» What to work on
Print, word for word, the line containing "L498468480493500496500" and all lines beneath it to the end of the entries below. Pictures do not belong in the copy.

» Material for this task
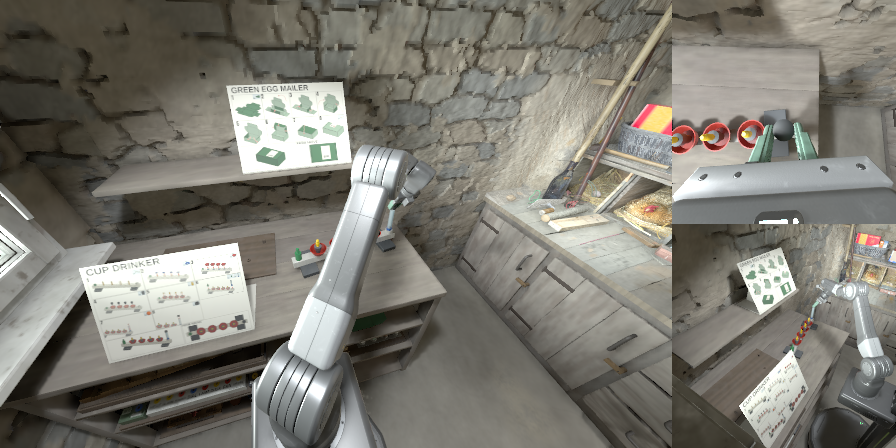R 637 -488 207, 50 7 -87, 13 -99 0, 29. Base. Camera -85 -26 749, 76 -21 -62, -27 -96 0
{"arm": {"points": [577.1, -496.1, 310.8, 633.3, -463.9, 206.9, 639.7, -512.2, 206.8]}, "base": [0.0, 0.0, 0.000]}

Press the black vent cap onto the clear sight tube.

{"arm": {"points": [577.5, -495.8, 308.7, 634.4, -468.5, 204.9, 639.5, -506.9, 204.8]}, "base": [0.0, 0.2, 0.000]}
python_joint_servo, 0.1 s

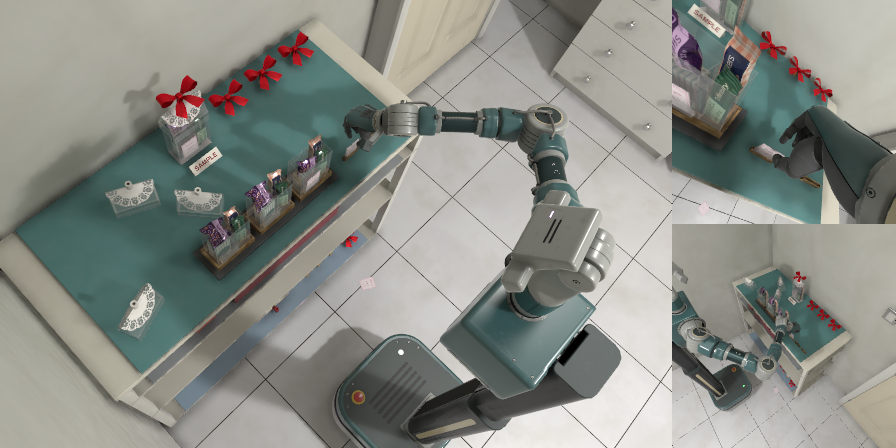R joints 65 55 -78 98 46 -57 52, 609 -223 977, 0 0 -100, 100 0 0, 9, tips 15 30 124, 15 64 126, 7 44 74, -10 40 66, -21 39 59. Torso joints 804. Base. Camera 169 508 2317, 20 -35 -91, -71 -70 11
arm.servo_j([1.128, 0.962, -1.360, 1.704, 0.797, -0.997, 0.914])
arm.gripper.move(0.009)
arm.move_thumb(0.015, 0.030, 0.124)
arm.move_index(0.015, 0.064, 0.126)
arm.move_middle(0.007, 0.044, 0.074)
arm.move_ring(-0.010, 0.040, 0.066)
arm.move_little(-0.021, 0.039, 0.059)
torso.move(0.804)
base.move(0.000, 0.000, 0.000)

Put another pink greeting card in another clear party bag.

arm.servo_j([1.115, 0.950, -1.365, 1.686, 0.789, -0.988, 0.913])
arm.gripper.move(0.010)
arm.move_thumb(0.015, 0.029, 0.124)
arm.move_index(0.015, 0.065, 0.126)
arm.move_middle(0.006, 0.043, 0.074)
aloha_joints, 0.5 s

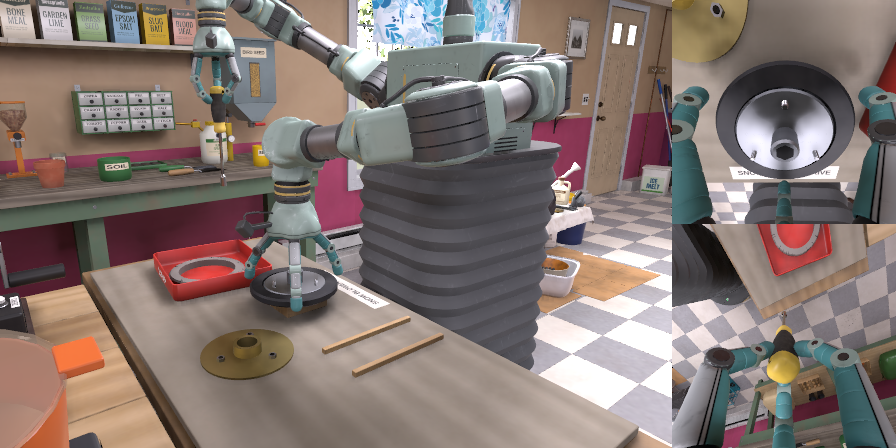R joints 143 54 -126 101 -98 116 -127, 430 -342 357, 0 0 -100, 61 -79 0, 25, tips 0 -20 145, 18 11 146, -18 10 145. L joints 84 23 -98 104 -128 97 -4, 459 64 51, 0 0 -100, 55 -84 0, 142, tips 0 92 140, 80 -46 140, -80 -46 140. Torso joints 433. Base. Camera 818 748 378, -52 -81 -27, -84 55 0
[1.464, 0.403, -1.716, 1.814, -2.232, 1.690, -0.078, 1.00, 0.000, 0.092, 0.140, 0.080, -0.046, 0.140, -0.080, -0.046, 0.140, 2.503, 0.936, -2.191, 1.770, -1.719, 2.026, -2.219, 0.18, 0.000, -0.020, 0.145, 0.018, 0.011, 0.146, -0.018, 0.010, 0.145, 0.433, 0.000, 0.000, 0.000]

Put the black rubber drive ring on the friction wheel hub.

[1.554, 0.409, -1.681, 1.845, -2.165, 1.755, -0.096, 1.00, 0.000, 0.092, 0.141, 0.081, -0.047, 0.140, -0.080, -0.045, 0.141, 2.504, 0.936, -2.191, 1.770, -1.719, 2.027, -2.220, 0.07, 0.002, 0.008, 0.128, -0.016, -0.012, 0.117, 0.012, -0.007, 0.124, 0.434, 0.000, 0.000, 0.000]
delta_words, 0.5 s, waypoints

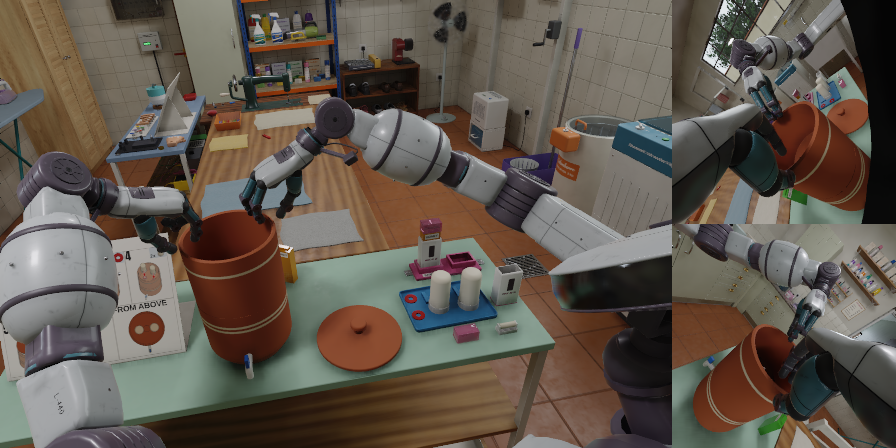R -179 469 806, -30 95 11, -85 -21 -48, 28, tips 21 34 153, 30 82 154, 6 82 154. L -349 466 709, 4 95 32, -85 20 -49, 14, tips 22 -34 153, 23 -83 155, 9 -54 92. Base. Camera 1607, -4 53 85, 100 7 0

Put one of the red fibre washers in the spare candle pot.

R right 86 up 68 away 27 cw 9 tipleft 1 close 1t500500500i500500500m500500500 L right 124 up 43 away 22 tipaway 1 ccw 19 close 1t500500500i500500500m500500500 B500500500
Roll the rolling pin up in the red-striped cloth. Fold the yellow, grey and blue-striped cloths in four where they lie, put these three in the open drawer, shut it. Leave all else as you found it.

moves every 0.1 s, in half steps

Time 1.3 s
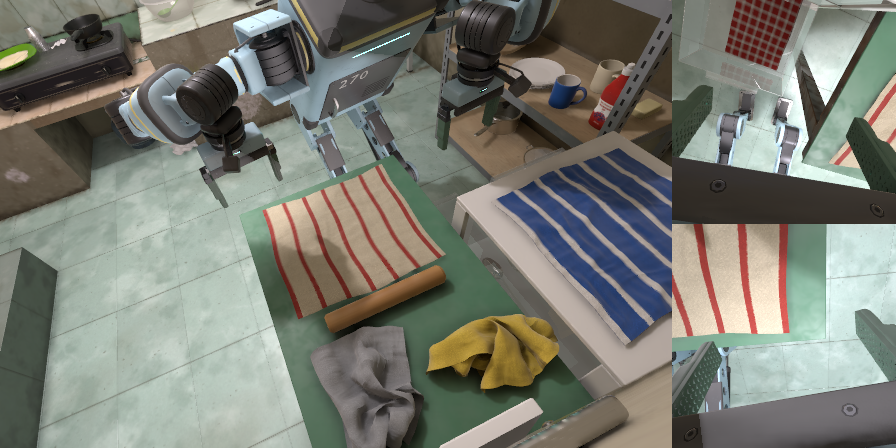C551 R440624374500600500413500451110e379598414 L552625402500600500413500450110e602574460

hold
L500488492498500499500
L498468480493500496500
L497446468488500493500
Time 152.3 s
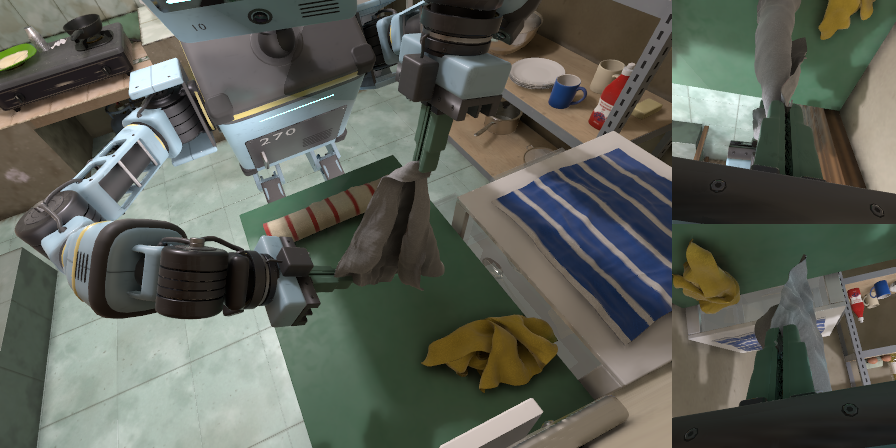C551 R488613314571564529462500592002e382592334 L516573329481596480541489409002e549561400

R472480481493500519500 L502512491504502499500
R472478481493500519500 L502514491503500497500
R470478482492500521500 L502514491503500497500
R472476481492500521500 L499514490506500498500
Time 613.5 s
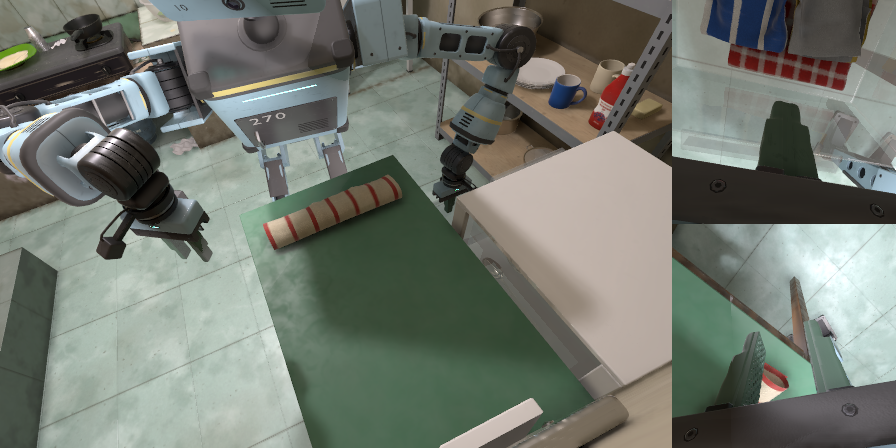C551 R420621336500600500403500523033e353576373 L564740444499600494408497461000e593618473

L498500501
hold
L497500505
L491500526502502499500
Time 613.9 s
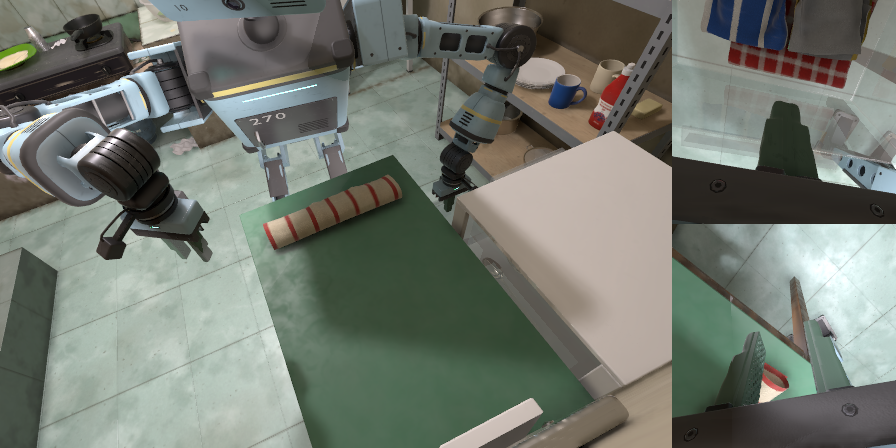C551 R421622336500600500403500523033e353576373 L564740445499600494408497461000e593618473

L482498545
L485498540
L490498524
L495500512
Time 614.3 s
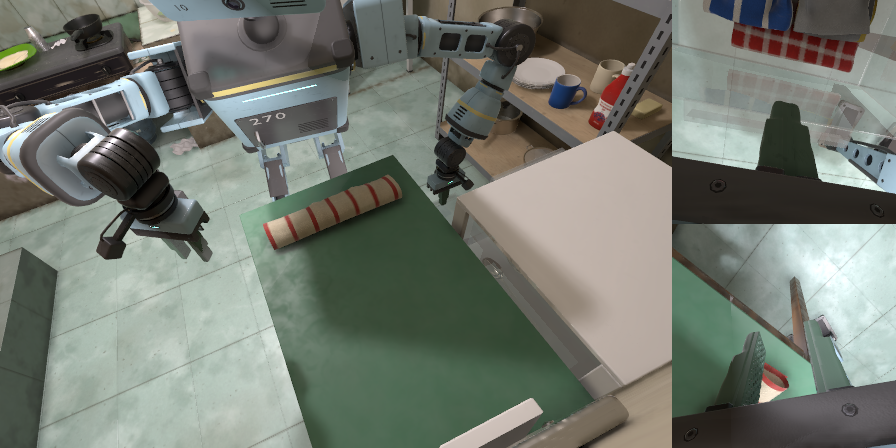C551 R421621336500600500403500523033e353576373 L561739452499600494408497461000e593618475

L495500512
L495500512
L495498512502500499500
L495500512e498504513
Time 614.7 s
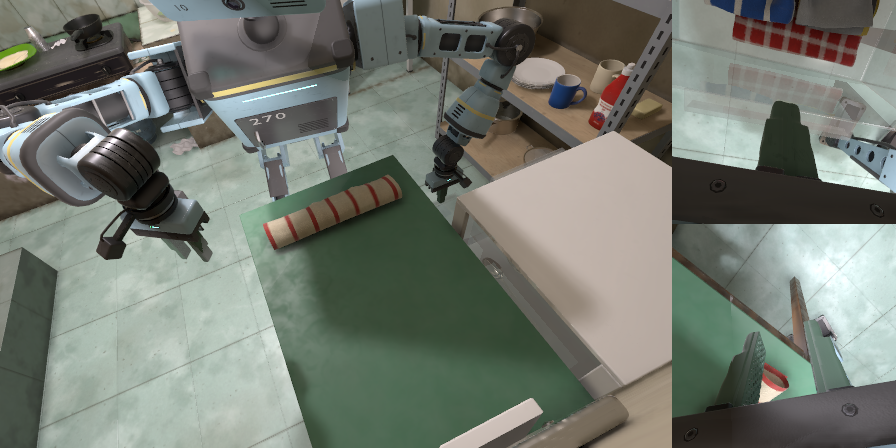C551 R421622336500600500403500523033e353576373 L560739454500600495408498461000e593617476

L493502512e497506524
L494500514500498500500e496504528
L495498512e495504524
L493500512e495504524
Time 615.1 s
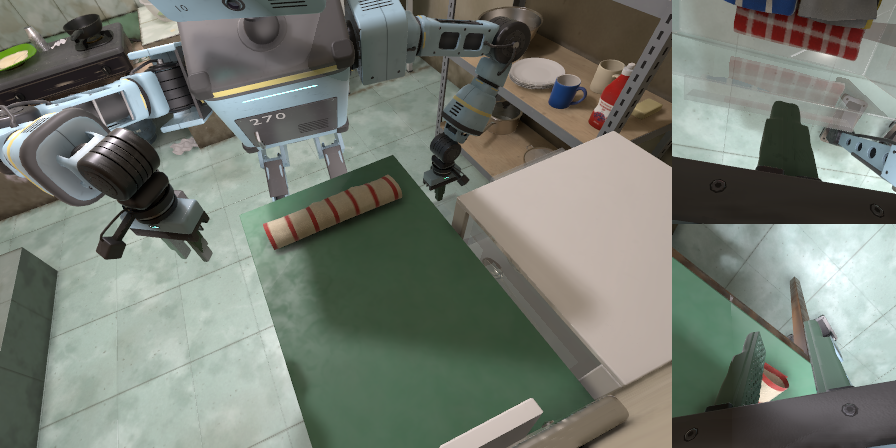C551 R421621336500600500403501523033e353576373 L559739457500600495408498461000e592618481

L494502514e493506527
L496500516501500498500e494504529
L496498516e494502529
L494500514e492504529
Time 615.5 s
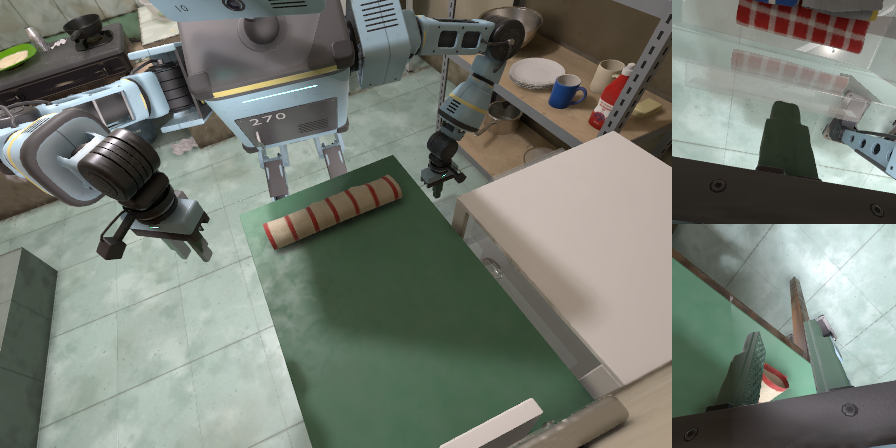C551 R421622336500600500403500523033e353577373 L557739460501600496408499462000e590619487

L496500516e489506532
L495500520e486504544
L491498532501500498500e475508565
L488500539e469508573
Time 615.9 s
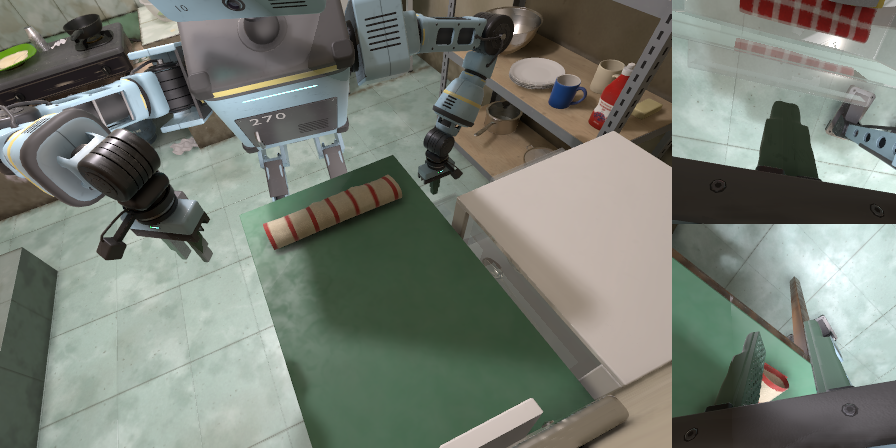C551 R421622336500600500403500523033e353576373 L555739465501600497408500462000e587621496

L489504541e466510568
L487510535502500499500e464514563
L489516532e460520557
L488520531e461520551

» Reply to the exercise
L498468480493500496500
L497446468488500493500
Time 152.3 s
C551 R488613314571564529462500592002e382592334 L516573329481596480541489409002e549561400

R472480481493500519500 L502512491504502499500
R472478481493500519500 L502514491503500497500
R470478482492500521500 L502514491503500497500
R472476481492500521500 L499514490506500498500
Time 613.5 s
C551 R420621336500600500403500523033e353576373 L564740444499600494408497461000e593618473

L498500501
hold
L497500505
L491500526502502499500
Time 613.9 s
C551 R421622336500600500403500523033e353576373 L564740445499600494408497461000e593618473

L482498545
L485498540
L490498524
L495500512
Time 614.3 s
C551 R421621336500600500403500523033e353576373 L561739452499600494408497461000e593618475

L495500512
L495500512
L495498512502500499500
L495500512e498504513
Time 614.7 s
C551 R421622336500600500403500523033e353576373 L560739454500600495408498461000e593617476

L493502512e497506524
L494500514500498500500e496504528
L495498512e495504524
L493500512e495504524
Time 615.1 s
C551 R421621336500600500403501523033e353576373 L559739457500600495408498461000e592618481

L494502514e493506527
L496500516501500498500e494504529
L496498516e494502529
L494500514e492504529
Time 615.5 s
C551 R421622336500600500403500523033e353577373 L557739460501600496408499462000e590619487

L496500516e489506532
L495500520e486504544
L491498532501500498500e475508565
L488500539e469508573
Time 615.9 s
C551 R421622336500600500403500523033e353576373 L555739465501600497408500462000e587621496

L489504541e466510568
L487510535502500499500e464514563
L489516532e460520557
L488520531e461520551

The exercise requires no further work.